Thursday, April 23, 2015

Fly Fisherman’s March Madness

St. Patrick's Day Baetis
by Craig Amacker
Fontana Sports Store Manager & Fly Fishing Guru

The weather in March can be a crapshoot in the Driftless region of Wisconsin. It can be 65 degrees and sunny with folks wearing shorts and flip flops or we can still be in the icy grip of winter with two feet of snow and a high of 20. For the avid trout fisher, March is a great time to be on the streams because it’s not crowded, the bank grass is trampled flat and there are no gnats. The nymph and streamer fishing is also superb.

One element most folks overlook, however, is the dry fly fishing that can also be good under the right conditions with one fly in particular, the Blue Wing Olive or Baetis in Latin. While the best Baetis hatches occur in April, March is when things get started. According to my logs, the Baetis hatch usually starts on St. Patrick’s Day. St. Patrick’s Day became the magic start date many years ago after running into a couple fly shop guys from Chicago who went fishing to get away from the craziness of the holiday in Chi Town. All three of us had one of the best dry fly days of the year. It’s become a habit ever since to be on the stream that day looking for Baetis hatches and rising trout. There have been some interesting variances in start dates throughout the years. For example, in 2012 when it was freakishly warm, it started the beginning of March, and last year in the grip of the Polar Vortex it started March 20. The fact that last winter and spring were the coldest of the cold, and the hatch started only three days late is a testament to the hardiness of the Baetis. Though you’ll encounter some hatches on sunny days, the best conditions are overcast and drizzly because the adults stay on the water longer-read easier mealand the trout aren't as spooky.

The hatch won’t be heavy, but it will be good enough to get fish looking up and eating on top. You can make a game of it by hunting individual risers and in the early stage of the hatch, just put a fly over the fish after it rises once. More often than not, it will eat right away. Because this isn't “super hatch” fishing, you’ll know when a trout eats your fly rather than a natural, and you’ll experience a higher catch rate-to-cast ratio.
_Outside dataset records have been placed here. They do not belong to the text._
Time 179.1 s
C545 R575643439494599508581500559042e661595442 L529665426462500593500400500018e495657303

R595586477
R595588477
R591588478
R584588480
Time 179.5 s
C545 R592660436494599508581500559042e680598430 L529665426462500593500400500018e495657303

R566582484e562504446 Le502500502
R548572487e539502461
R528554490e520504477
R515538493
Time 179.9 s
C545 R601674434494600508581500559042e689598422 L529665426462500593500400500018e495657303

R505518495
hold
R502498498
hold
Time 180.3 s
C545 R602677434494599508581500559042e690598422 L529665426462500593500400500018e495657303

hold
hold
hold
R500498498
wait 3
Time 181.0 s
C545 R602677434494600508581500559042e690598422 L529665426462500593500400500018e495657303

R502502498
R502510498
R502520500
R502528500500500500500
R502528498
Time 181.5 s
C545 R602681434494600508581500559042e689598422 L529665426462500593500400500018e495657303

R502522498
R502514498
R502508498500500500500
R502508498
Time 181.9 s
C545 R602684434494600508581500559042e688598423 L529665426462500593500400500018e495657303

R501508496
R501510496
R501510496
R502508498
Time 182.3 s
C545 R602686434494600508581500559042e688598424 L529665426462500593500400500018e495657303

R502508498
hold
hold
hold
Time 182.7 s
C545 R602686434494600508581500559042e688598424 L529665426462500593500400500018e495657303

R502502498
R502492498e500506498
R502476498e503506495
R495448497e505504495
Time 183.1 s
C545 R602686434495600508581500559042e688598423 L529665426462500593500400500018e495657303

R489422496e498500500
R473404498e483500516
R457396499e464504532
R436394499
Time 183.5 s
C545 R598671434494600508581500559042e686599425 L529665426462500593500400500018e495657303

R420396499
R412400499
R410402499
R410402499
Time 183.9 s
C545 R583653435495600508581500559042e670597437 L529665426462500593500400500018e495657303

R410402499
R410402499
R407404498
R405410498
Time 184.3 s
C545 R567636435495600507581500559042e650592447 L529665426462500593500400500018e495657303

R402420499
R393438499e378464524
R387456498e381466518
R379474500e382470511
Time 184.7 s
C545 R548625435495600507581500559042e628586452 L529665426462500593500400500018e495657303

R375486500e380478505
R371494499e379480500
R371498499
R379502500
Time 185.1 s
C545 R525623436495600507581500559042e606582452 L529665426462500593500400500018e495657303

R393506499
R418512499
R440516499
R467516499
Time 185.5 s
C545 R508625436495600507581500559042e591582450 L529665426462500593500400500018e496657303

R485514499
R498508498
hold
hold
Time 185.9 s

This is great sport for folks who've just come back from their early spring Bonefish trip because they're in the right mindset to hunt and sight fish their query.

The gear for pursuing this hatch is pretty straightforward. First and foremost you need warm clothing, merino base layers, fleece, waders, fingerless gloves and a Gore-Tex rain jacket to have the staying power to be out in temperatures from 35-45 degrees. For tackle, an 8 1/2’ to 9’ 3 or 4 weight rod with a dull colored weight-forward fly line, and a 9’ 5X does the trick. Don’t have your leader too long or it won’t turn over properly and good turnover makes it easier for the near-sighted individual to see size 18 to 20 flies and track them on the surface.

My go-to fly for this pursuit is the Sparkle Dun in gray/olive color in sizes 18-20, and my CDC version of the same fly is good for high visibility on mirrored surfaces. I like the Sparkle Dun because it’s a sparsely tied fly with a low profile that does double duty as an adult or emerger, depending on whether you grease the wing or whole body. If you like fishing droppers, you can tie 12 inches of 5X to the hook bend of the Sparkle Dun and attach a Pheasant Tail, Ju Ju Baetis Nymph, or Craig’s Big Green Baetis in sizes 18 to 20 behind it. This allows you to capitalize on fish that are eating the bugs ascending towards the surface and further maximize your catching opportunities.

Despite not being the magic air temperature of 50 degrees to bring everyone on-stream, I've had some really good dry fly days in March. While everyone else is celebrating St. Patrick’s Day with lots of Guinness or glued to the NCAA Basketball Championships, I’m experiencing my own form of “March Madness,” the first good dry fly fishing of the season.